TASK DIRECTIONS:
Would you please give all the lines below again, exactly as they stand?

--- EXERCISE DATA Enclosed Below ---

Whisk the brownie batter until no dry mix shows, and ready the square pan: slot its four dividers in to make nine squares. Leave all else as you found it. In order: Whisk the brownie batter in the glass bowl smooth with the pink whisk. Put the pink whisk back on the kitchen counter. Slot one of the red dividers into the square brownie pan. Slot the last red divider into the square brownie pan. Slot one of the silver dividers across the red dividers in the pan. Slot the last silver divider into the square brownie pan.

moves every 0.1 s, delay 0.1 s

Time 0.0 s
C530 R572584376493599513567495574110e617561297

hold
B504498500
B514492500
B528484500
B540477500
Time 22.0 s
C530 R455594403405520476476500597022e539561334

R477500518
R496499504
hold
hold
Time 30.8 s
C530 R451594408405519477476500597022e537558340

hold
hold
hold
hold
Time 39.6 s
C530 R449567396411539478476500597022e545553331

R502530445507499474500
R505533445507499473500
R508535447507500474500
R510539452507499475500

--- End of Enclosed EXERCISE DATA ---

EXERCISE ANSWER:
Whisk the brownie batter until no dry mix shows, and ready the square pan: slot its four dividers in to make nine squares. Leave all else as you found it. In order: Whisk the brownie batter in the glass bowl smooth with the pink whisk. Put the pink whisk back on the kitchen counter. Slot one of the red dividers into the square brownie pan. Slot the last red divider into the square brownie pan. Slot one of the silver dividers across the red dividers in the pan. Slot the last silver divider into the square brownie pan.

moves every 0.1 s, delay 0.1 s

Time 0.0 s
C530 R572584376493599513567495574110e617561297

hold
B504498500
B514492500
B528484500
B540477500
Time 22.0 s
C530 R455594403405520476476500597022e539561334

R477500518
R496499504
hold
hold
Time 30.8 s
C530 R451594408405519477476500597022e537558340

hold
hold
hold
hold
Time 39.6 s
C530 R449567396411539478476500597022e545553331

R502530445507499474500
R505533445507499473500
R508535447507500474500
R510539452507499475500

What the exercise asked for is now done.